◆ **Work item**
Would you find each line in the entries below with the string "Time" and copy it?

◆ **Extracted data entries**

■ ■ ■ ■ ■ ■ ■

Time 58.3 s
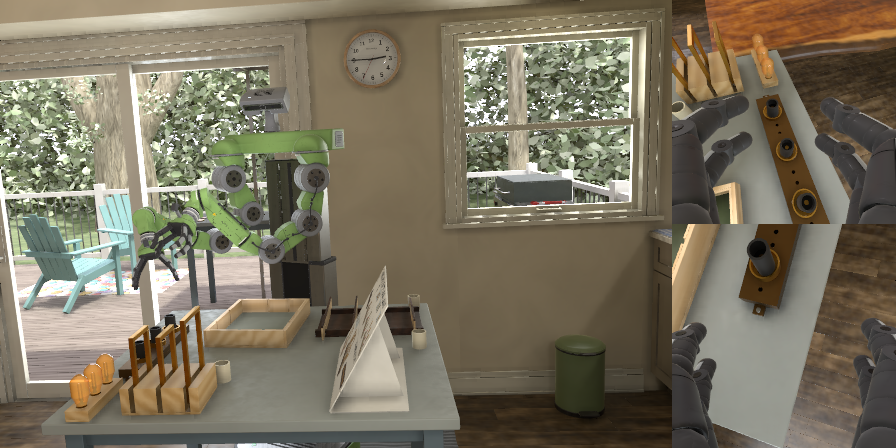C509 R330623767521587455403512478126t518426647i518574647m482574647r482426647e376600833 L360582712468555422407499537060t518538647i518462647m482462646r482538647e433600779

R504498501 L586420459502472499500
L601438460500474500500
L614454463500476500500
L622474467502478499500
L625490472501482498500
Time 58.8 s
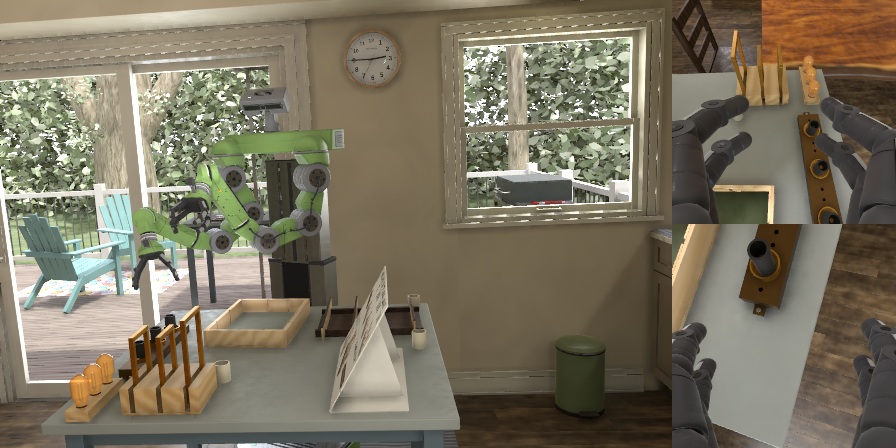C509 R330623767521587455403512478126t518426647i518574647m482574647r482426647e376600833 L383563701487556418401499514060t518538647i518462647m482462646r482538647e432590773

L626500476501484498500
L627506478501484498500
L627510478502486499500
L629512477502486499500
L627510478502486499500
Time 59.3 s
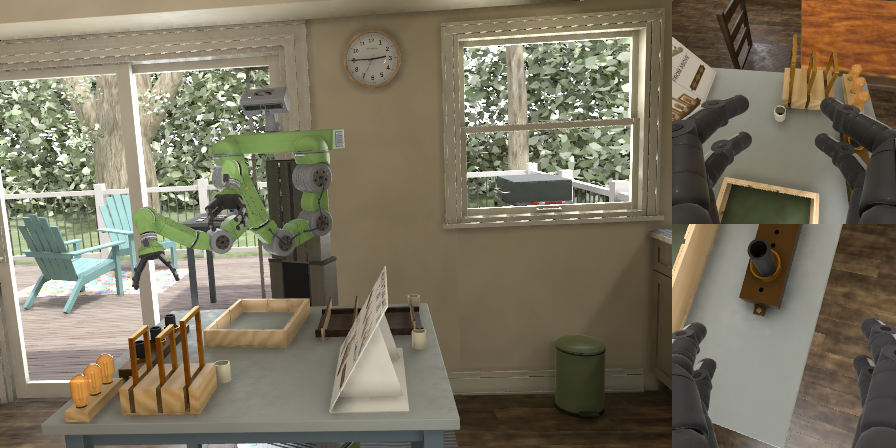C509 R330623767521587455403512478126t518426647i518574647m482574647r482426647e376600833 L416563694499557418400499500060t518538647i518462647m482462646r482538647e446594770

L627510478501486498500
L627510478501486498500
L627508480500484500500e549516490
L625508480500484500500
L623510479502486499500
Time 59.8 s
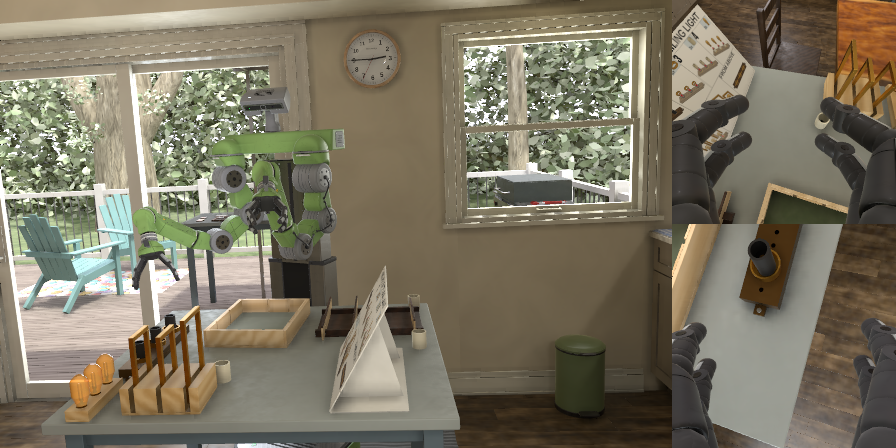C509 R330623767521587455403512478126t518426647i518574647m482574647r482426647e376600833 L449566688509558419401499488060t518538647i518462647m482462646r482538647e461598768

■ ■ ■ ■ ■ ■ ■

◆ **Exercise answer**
Time 58.3 s
Time 58.8 s
Time 59.3 s
Time 59.8 s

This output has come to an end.